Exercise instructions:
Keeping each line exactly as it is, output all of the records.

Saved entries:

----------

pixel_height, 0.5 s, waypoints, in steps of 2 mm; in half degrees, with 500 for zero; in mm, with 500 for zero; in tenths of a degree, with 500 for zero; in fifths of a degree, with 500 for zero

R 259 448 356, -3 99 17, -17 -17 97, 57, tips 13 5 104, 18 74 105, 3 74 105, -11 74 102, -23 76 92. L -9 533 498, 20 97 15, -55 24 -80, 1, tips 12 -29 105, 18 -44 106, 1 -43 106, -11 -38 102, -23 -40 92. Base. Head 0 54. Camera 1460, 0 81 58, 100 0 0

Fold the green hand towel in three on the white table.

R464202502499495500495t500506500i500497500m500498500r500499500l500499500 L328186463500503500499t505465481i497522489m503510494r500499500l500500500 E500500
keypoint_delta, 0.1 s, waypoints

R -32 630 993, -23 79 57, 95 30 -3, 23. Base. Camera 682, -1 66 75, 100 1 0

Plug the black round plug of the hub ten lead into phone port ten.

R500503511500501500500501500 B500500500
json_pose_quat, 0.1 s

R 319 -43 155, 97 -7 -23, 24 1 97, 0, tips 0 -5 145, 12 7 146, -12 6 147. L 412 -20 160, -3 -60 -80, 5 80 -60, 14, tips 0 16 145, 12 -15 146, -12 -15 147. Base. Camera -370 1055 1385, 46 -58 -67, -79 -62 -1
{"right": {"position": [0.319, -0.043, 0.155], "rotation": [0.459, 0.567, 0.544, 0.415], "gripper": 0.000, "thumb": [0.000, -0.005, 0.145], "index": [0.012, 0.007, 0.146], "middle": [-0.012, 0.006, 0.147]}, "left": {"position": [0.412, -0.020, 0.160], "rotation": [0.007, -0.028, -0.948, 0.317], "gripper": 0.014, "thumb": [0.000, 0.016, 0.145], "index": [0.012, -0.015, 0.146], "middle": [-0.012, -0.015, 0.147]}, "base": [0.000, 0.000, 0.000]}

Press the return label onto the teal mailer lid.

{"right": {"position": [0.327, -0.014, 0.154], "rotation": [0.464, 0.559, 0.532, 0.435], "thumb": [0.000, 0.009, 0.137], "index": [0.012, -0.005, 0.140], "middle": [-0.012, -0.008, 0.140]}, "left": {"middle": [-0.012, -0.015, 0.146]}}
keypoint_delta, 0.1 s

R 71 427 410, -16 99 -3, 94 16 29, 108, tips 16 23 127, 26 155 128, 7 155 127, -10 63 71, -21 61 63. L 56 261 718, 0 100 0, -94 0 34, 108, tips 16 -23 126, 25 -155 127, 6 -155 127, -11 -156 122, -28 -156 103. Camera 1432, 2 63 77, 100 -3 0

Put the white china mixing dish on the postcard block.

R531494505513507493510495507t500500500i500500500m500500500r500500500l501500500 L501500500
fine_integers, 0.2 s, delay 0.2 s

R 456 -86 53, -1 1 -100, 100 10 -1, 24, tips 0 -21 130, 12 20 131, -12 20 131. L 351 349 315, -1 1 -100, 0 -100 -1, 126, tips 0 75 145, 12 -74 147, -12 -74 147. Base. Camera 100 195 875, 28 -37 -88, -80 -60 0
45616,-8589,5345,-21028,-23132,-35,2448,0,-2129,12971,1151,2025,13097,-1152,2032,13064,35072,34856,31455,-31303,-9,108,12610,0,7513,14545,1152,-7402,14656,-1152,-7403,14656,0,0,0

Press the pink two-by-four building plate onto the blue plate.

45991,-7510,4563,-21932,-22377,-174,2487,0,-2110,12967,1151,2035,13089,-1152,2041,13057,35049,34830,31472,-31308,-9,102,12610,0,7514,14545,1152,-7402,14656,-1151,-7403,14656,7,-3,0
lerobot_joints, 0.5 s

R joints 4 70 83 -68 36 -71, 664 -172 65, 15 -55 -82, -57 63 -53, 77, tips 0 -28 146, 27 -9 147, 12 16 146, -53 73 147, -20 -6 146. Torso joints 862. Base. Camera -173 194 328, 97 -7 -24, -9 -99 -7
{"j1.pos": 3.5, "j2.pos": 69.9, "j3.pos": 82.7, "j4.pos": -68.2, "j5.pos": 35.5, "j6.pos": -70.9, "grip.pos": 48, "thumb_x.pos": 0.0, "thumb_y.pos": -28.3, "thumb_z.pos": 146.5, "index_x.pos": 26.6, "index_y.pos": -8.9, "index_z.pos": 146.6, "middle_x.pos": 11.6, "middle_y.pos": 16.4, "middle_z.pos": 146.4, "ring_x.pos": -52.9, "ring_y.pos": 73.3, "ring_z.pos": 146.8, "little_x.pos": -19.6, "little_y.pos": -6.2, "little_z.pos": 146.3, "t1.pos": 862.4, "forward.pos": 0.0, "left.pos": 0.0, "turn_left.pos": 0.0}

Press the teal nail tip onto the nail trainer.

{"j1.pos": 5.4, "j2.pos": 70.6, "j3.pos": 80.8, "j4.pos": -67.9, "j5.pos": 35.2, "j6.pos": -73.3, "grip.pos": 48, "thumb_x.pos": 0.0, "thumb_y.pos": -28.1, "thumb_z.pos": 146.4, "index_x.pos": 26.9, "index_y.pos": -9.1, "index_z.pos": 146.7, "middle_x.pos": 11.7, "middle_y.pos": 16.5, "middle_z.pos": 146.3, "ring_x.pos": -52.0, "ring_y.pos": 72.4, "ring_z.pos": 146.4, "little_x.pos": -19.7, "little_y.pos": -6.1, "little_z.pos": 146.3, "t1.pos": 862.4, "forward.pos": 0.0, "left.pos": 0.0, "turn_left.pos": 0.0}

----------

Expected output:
pixel_height, 0.5 s, waypoints, in steps of 2 mm; in half degrees, with 500 for zero; in mm, with 500 for zero; in tenths of a degree, with 500 for zero; in fifths of a degree, with 500 for zero

R 259 448 356, -3 99 17, -17 -17 97, 57, tips 13 5 104, 18 74 105, 3 74 105, -11 74 102, -23 76 92. L -9 533 498, 20 97 15, -55 24 -80, 1, tips 12 -29 105, 18 -44 106, 1 -43 106, -11 -38 102, -23 -40 92. Base. Head 0 54. Camera 1460, 0 81 58, 100 0 0

Fold the green hand towel in three on the white table.

R464202502499495500495t500506500i500497500m500498500r500499500l500499500 L328186463500503500499t505465481i497522489m503510494r500499500l500500500 E500500
keypoint_delta, 0.1 s, waypoints

R -32 630 993, -23 79 57, 95 30 -3, 23. Base. Camera 682, -1 66 75, 100 1 0

Plug the black round plug of the hub ten lead into phone port ten.

R500503511500501500500501500 B500500500
json_pose_quat, 0.1 s

R 319 -43 155, 97 -7 -23, 24 1 97, 0, tips 0 -5 145, 12 7 146, -12 6 147. L 412 -20 160, -3 -60 -80, 5 80 -60, 14, tips 0 16 145, 12 -15 146, -12 -15 147. Base. Camera -370 1055 1385, 46 -58 -67, -79 -62 -1
{"right": {"position": [0.319, -0.043, 0.155], "rotation": [0.459, 0.567, 0.544, 0.415], "gripper": 0.000, "thumb": [0.000, -0.005, 0.145], "index": [0.012, 0.007, 0.146], "middle": [-0.012, 0.006, 0.147]}, "left": {"position": [0.412, -0.020, 0.160], "rotation": [0.007, -0.028, -0.948, 0.317], "gripper": 0.014, "thumb": [0.000, 0.016, 0.145], "index": [0.012, -0.015, 0.146], "middle": [-0.012, -0.015, 0.147]}, "base": [0.000, 0.000, 0.000]}

Press the return label onto the teal mailer lid.

{"right": {"position": [0.327, -0.014, 0.154], "rotation": [0.464, 0.559, 0.532, 0.435], "thumb": [0.000, 0.009, 0.137], "index": [0.012, -0.005, 0.140], "middle": [-0.012, -0.008, 0.140]}, "left": {"middle": [-0.012, -0.015, 0.146]}}
keypoint_delta, 0.1 s

R 71 427 410, -16 99 -3, 94 16 29, 108, tips 16 23 127, 26 155 128, 7 155 127, -10 63 71, -21 61 63. L 56 261 718, 0 100 0, -94 0 34, 108, tips 16 -23 126, 25 -155 127, 6 -155 127, -11 -156 122, -28 -156 103. Camera 1432, 2 63 77, 100 -3 0

Put the white china mixing dish on the postcard block.

R531494505513507493510495507t500500500i500500500m500500500r500500500l501500500 L501500500
fine_integers, 0.2 s, delay 0.2 s

R 456 -86 53, -1 1 -100, 100 10 -1, 24, tips 0 -21 130, 12 20 131, -12 20 131. L 351 349 315, -1 1 -100, 0 -100 -1, 126, tips 0 75 145, 12 -74 147, -12 -74 147. Base. Camera 100 195 875, 28 -37 -88, -80 -60 0
45616,-8589,5345,-21028,-23132,-35,2448,0,-2129,12971,1151,2025,13097,-1152,2032,13064,35072,34856,31455,-31303,-9,108,12610,0,7513,14545,1152,-7402,14656,-1152,-7403,14656,0,0,0

Press the pink two-by-four building plate onto the blue plate.

45991,-7510,4563,-21932,-22377,-174,2487,0,-2110,12967,1151,2035,13089,-1152,2041,13057,35049,34830,31472,-31308,-9,102,12610,0,7514,14545,1152,-7402,14656,-1151,-7403,14656,7,-3,0
lerobot_joints, 0.5 s

R joints 4 70 83 -68 36 -71, 664 -172 65, 15 -55 -82, -57 63 -53, 77, tips 0 -28 146, 27 -9 147, 12 16 146, -53 73 147, -20 -6 146. Torso joints 862. Base. Camera -173 194 328, 97 -7 -24, -9 -99 -7
{"j1.pos": 3.5, "j2.pos": 69.9, "j3.pos": 82.7, "j4.pos": -68.2, "j5.pos": 35.5, "j6.pos": -70.9, "grip.pos": 48, "thumb_x.pos": 0.0, "thumb_y.pos": -28.3, "thumb_z.pos": 146.5, "index_x.pos": 26.6, "index_y.pos": -8.9, "index_z.pos": 146.6, "middle_x.pos": 11.6, "middle_y.pos": 16.4, "middle_z.pos": 146.4, "ring_x.pos": -52.9, "ring_y.pos": 73.3, "ring_z.pos": 146.8, "little_x.pos": -19.6, "little_y.pos": -6.2, "little_z.pos": 146.3, "t1.pos": 862.4, "forward.pos": 0.0, "left.pos": 0.0, "turn_left.pos": 0.0}

Press the teal nail tip onto the nail trainer.

{"j1.pos": 5.4, "j2.pos": 70.6, "j3.pos": 80.8, "j4.pos": -67.9, "j5.pos": 35.2, "j6.pos": -73.3, "grip.pos": 48, "thumb_x.pos": 0.0, "thumb_y.pos": -28.1, "thumb_z.pos": 146.4, "index_x.pos": 26.9, "index_y.pos": -9.1, "index_z.pos": 146.7, "middle_x.pos": 11.7, "middle_y.pos": 16.5, "middle_z.pos": 146.3, "ring_x.pos": -52.0, "ring_y.pos": 72.4, "ring_z.pos": 146.4, "little_x.pos": -19.7, "little_y.pos": -6.1, "little_z.pos": 146.3, "t1.pos": 862.4, "forward.pos": 0.0, "left.pos": 0.0, "turn_left.pos": 0.0}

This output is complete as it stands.